L’information nécessaire au diagnostic et au pronostic d’un lymphome est actuellement obtenue par le biais d’une biopsie tissulaire, un geste invasif, pouvant limiter sa réalisation. La biopsie liquide consiste en l’amplification pour analyse de l’ADN tumoral circulant à partir d’un prélèvement de sang périphérique. L’étude de l’ADN libre tumoral permet également de définir les caractéristiques moléculaires de l’hémopathie maligne avec des enjeux pronostiques et de prévention des rechutes. La technique repose majoritairement sur un séquençage nouvelle génération (NGS), qui permet le séquençage de loci d’intérêt dans l’ADN plasmatique circulant, y compris présents dans de faibles quantités. Des études cliniques en oncologie solide et en hématologie, ont déjà montré l’intérêt de ces techniques dans le cadre du génotypage y compris lorsque la masse tumorale est faible, mais également pour déterminer la charge tumorale, pour le suivi de la maladie résiduelle après traitement, et la détection précoce d’une rechute.

Ici, nous présentons un cas illustrant l’intérêt de la biopsie liquide à visée diagnostique.

Un homme de 63 ans, actif et autonome, sans antécédent personnel ou familial, se présente initialement avec fièvre nocturne récidivante, altération de l’état général et bicytopénie avec anémie et neutropénie. Des explorations à visée hématologique comprenant myélogramme, biopsie ostéomédullaire, recherche de clone HPN, bilan de cytopénie, phénotypage des lymphocytes circulants et de la moelle, ne permettent pas de retrouver d’étiologie. Les examens d’imagerie comprenant notamment une TDM thoraco-abdominopelvienne, un TEP-scanner, ne mettent pas en évidence de masse éligible à une biopsie, mais une splénomégalie hypermétabolique, ainsi qu’une hyperfixation ostéomédullaire diffuse. Quelques adénopathies juxta-centimétriques hypermétaboliques, non palpables, sont mises en évidence. Un traitement par prednisone 1mg/kg et plusieurs lignes d’antibiothérapie sont introduites sans efficacité.

Les cytopénies s’aggravent avec tableau d’érythrobastopénie, hémolyse intramédullaire et apparition d’une thrombopénie nécessitant un recours transfusionnel de culots globulaires et plaquettaires réguliers avec rendement transfusionnel médiocre. Il n’est pas retrouvé de schizocytes en faveur d’une micro-angiopathie thrombotique mais un test de Coombs positif en IgG. La recherche de clone HPN est négative. Un bilan infectieux large, comprenant une recherche d’endocardite à hémocultures négatives et de tuberculose est négatif, il n’est pas retrouvé d’argument pour une connectivite.
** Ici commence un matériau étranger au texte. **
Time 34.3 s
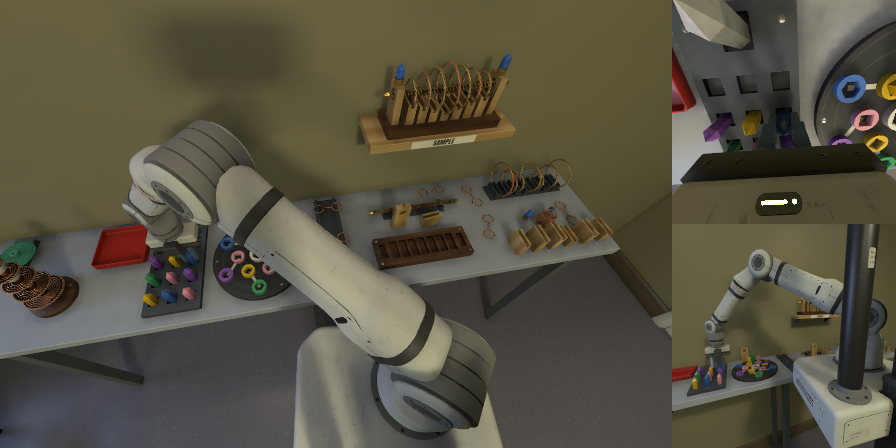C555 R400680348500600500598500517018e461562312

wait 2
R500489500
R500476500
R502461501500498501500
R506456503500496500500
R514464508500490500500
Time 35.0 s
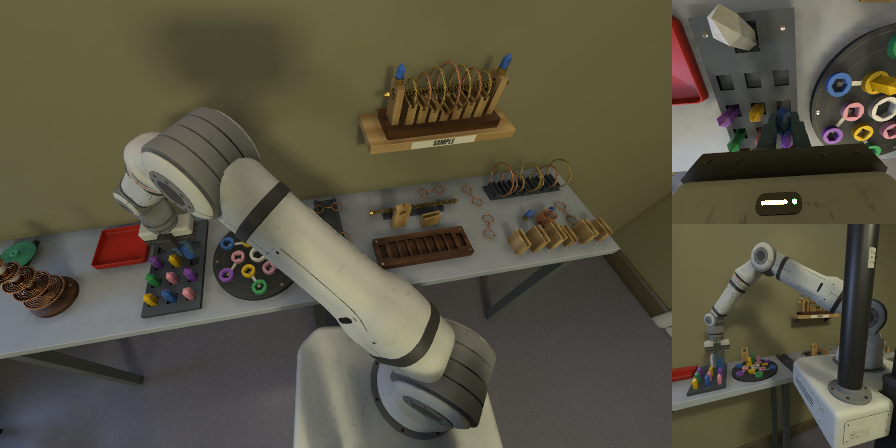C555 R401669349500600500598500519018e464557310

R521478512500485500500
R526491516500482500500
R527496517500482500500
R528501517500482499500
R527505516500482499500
Les cytopénies sont moins bien tolérées cliniquement avec épisodes hypotensifs sans argument pour une complication infectieuse nécessitant un passage en réanimation.

Les examens d’imagerie et à visée hématologique sont répétés et élargis par des études cytogénétiques par NGS sur cellules circulantes et de la moelle avec panels myéloïdes et lymphoïdes, sans rentabilité en dehors de la mise en évidence d’une hématopoïèse clonale.
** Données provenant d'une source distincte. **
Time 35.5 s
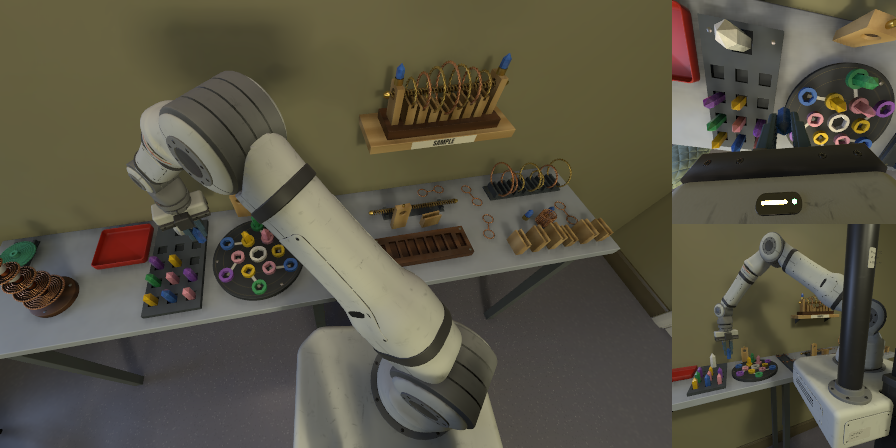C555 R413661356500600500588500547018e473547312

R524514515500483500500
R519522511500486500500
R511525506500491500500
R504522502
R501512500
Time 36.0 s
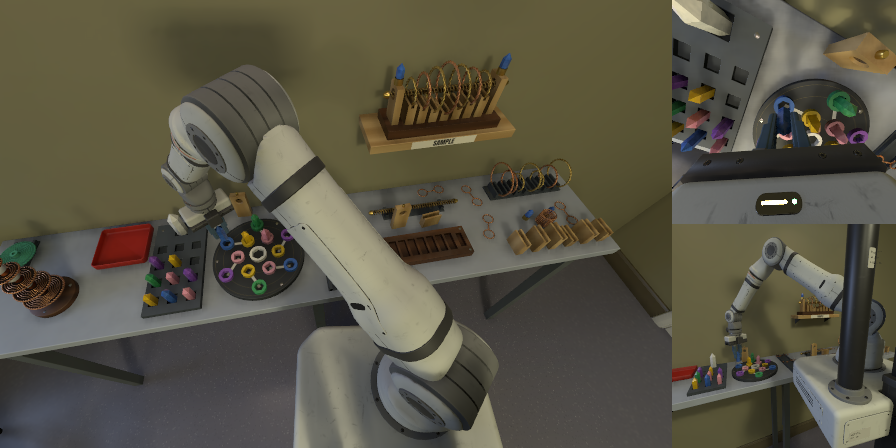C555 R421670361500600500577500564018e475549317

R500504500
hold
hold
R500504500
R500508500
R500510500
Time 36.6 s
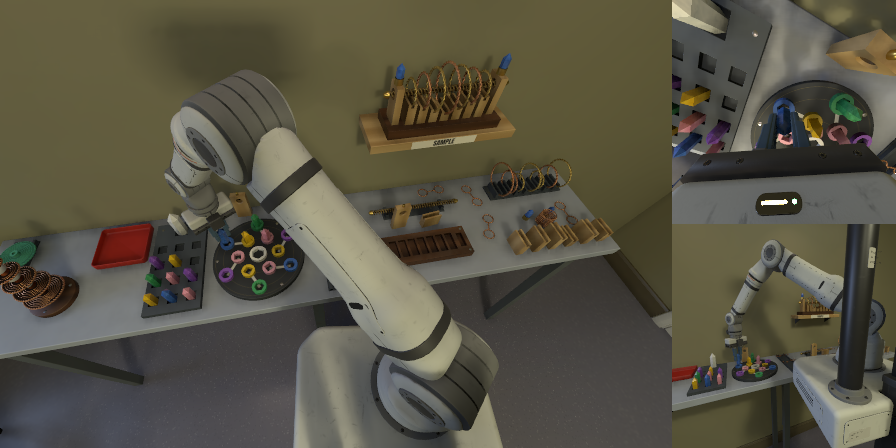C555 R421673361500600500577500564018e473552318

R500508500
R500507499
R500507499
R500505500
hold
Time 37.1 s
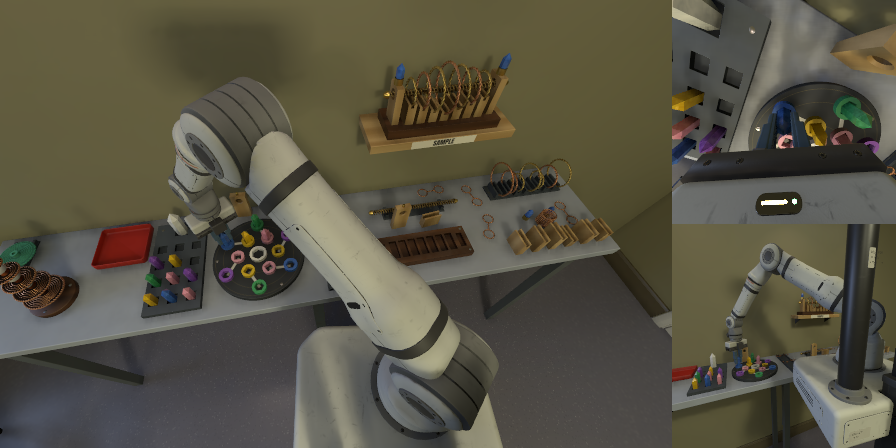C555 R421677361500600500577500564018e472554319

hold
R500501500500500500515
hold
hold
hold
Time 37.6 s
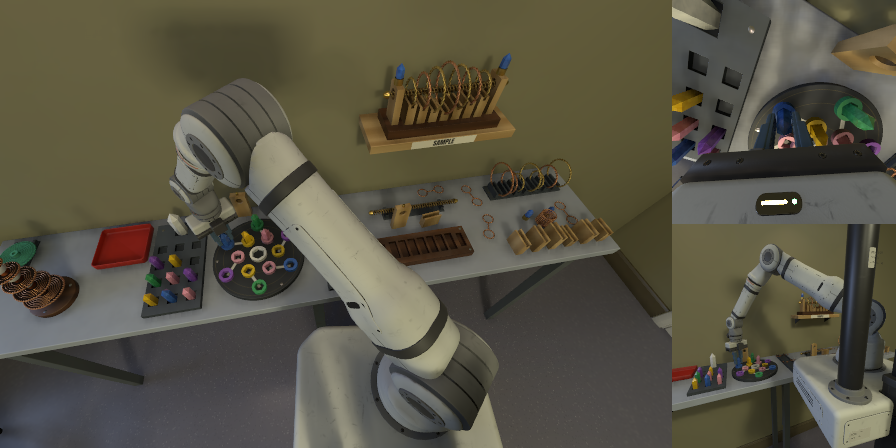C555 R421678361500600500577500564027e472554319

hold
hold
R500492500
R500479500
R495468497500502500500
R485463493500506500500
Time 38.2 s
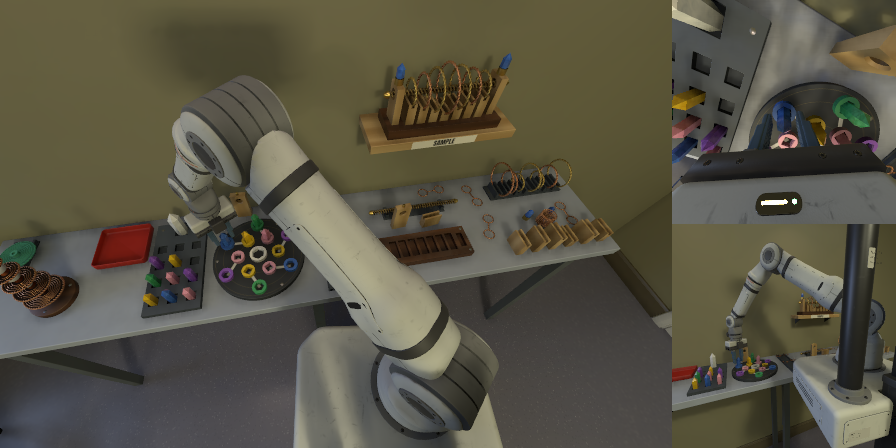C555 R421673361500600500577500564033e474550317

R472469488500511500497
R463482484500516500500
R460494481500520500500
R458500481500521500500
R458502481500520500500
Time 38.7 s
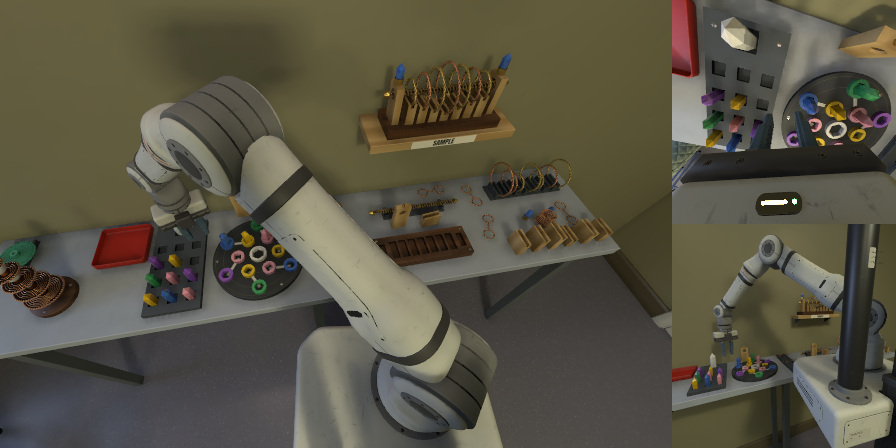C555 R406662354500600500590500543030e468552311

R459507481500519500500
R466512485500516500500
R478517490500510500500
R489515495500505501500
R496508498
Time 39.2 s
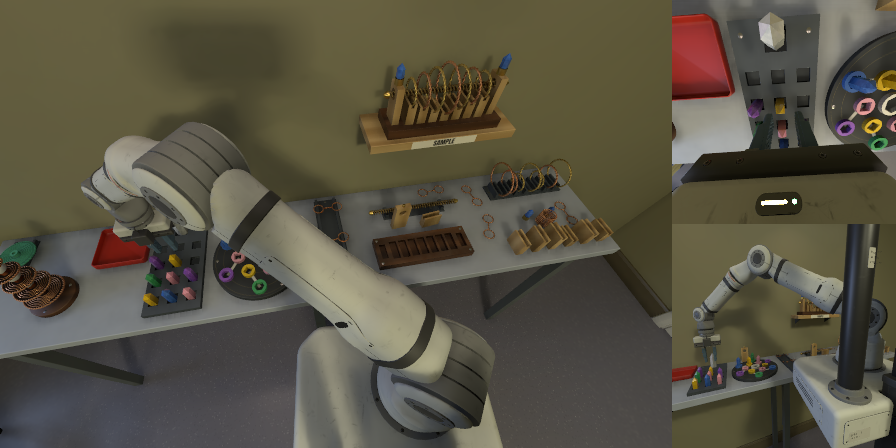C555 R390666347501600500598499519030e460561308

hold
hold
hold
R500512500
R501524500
Dans l’hypothèse d’un syndrome d’Evans ou d’une aplasie médullaire, la corticothérapie est poursuivie. Devant l’aggravation des cytopénies, des traitements successifs par ciclosporine, rituximab, EPO, G-CSF et eltrombopag sont introduits sans amélioration des cytopénies.
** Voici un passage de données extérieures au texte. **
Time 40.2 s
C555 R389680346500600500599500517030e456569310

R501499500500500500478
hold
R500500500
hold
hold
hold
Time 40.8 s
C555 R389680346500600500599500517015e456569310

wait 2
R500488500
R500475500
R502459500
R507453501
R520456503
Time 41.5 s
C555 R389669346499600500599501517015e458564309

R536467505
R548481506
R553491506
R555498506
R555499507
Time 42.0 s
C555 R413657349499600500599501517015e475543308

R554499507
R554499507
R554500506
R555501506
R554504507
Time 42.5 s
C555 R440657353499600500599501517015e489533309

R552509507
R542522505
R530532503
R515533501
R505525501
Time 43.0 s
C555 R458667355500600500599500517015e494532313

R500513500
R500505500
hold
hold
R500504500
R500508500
Il apparaît un syndrome d’activation macrophagique nécessitant l’introduction d’étoposide, permettant une amélioration clinicobiologique incomplète et transitoire.

Parallèlement, les résultats de la biopsie liquide réalisée 15 jours auparavant avec séquençage haut débit de l’ADN libre circulant sur un panel lymphoïde, mettent en évidence une sous-population lymphoïde présentant une mutation L265P de MYD88, une mutation de FOXO1, une mutation de PIM1, deux mutations de PRDM1 et une mutation de TP53, portant le diagnostic de lymphome B diffus à grandes cellules. Un traitement par R-CHOP est initié et permet une amélioration clinique et biologique significative.

Dans ce cas de diagnostic difficile dans un contexte fortement évocateur d’hémopathie lymphoïde avec manifestations hématologiques et inflammatoires aspécifiques, sans rentabilité d’un bilan large, la biopsie liquide a permis le diagnostic et l’initiation d’un traitement. Les caractéristiques de sensibilité diagnostique et pronostique, la capacité à orienter la prise en charge thérapeutique et le caractère non invasif sont autant d’arguments faisant de cette technique innovante un outil supplémentaire à envisager pour le diagnostic des hémopathies malignes dans des situations d’incertitude diagnostique.